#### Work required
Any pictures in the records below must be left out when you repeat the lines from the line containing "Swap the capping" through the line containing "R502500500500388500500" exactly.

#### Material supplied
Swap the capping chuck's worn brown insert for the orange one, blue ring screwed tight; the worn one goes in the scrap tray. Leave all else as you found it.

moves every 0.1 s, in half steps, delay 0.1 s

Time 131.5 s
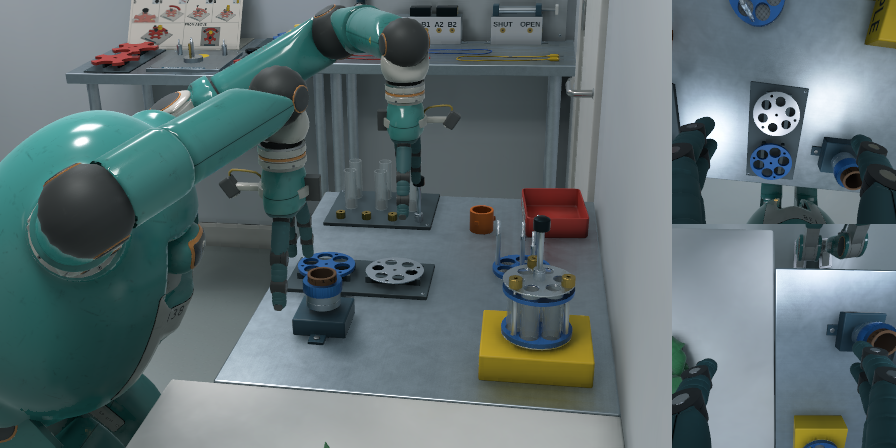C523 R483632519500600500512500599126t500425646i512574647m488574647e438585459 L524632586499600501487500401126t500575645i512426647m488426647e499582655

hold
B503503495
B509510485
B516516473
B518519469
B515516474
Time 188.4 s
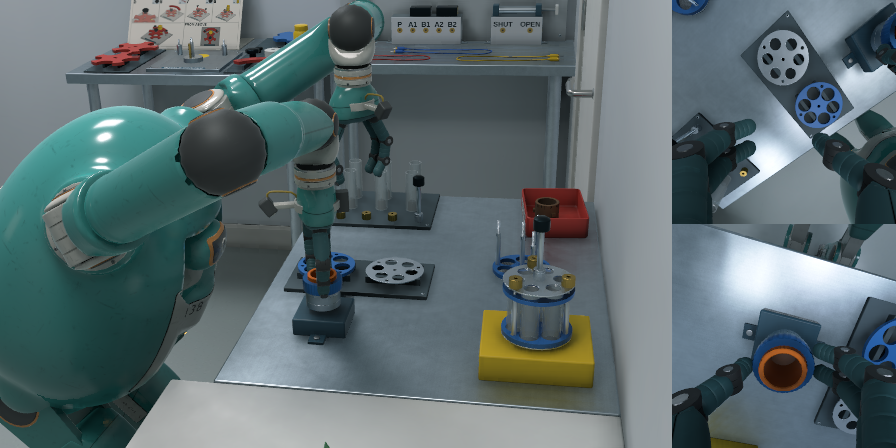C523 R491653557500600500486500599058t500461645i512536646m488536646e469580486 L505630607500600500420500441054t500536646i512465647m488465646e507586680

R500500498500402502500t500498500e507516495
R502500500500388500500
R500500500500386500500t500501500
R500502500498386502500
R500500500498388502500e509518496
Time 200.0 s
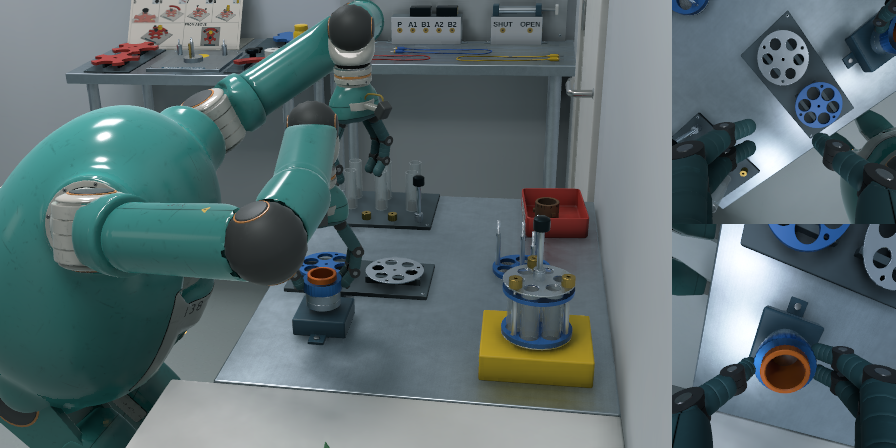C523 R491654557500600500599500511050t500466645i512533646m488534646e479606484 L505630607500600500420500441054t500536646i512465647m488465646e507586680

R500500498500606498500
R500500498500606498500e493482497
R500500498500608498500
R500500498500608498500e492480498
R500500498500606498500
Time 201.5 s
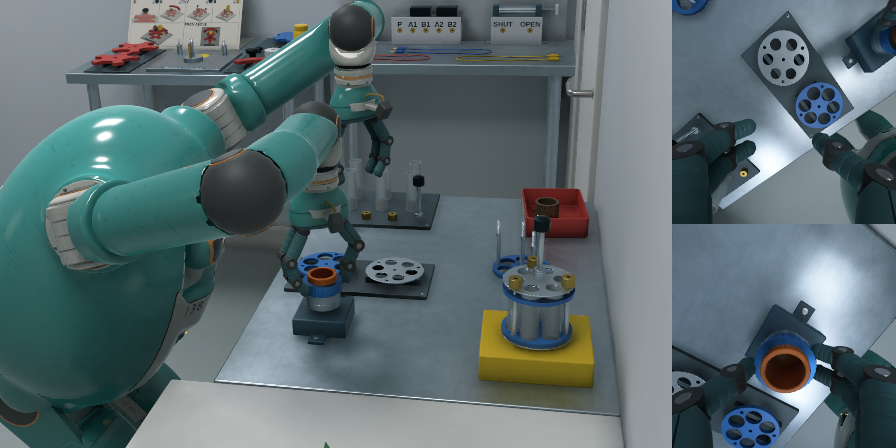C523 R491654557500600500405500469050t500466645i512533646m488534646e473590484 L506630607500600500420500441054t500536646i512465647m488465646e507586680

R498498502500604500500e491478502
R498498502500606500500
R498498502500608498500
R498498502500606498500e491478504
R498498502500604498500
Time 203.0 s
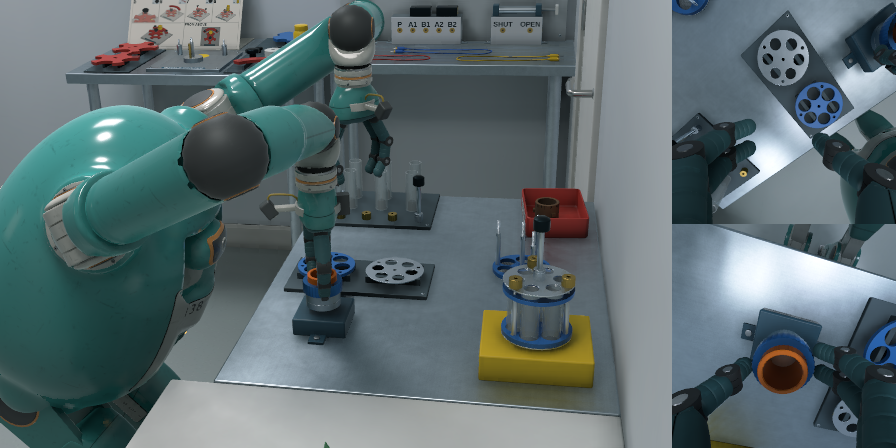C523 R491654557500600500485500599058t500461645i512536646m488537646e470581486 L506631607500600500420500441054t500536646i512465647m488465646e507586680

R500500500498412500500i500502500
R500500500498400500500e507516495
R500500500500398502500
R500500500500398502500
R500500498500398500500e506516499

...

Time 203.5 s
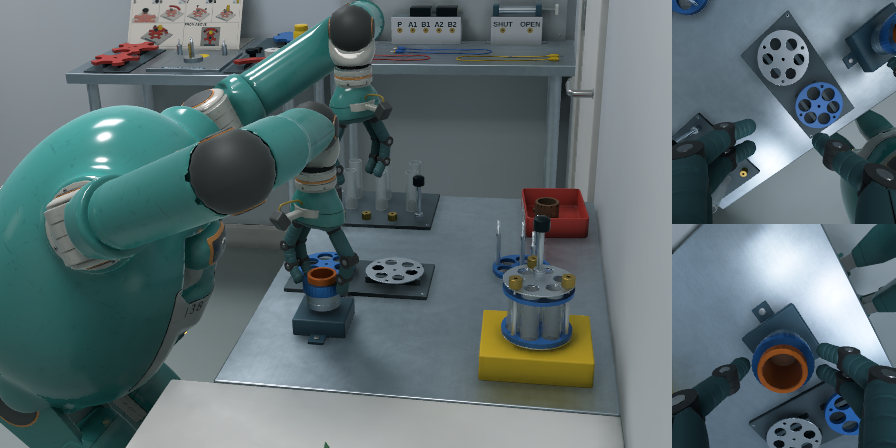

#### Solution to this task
Swap the capping chuck's worn brown insert for the orange one, blue ring screwed tight; the worn one goes in the scrap tray. Leave all else as you found it.

moves every 0.1 s, in half steps, delay 0.1 s

Time 131.5 s
C523 R483632519500600500512500599126t500425646i512574647m488574647e438585459 L524632586499600501487500401126t500575645i512426647m488426647e499582655

hold
B503503495
B509510485
B516516473
B518519469
B515516474
Time 188.4 s
C523 R491653557500600500486500599058t500461645i512536646m488536646e469580486 L505630607500600500420500441054t500536646i512465647m488465646e507586680

R500500498500402502500t500498500e507516495
R502500500500388500500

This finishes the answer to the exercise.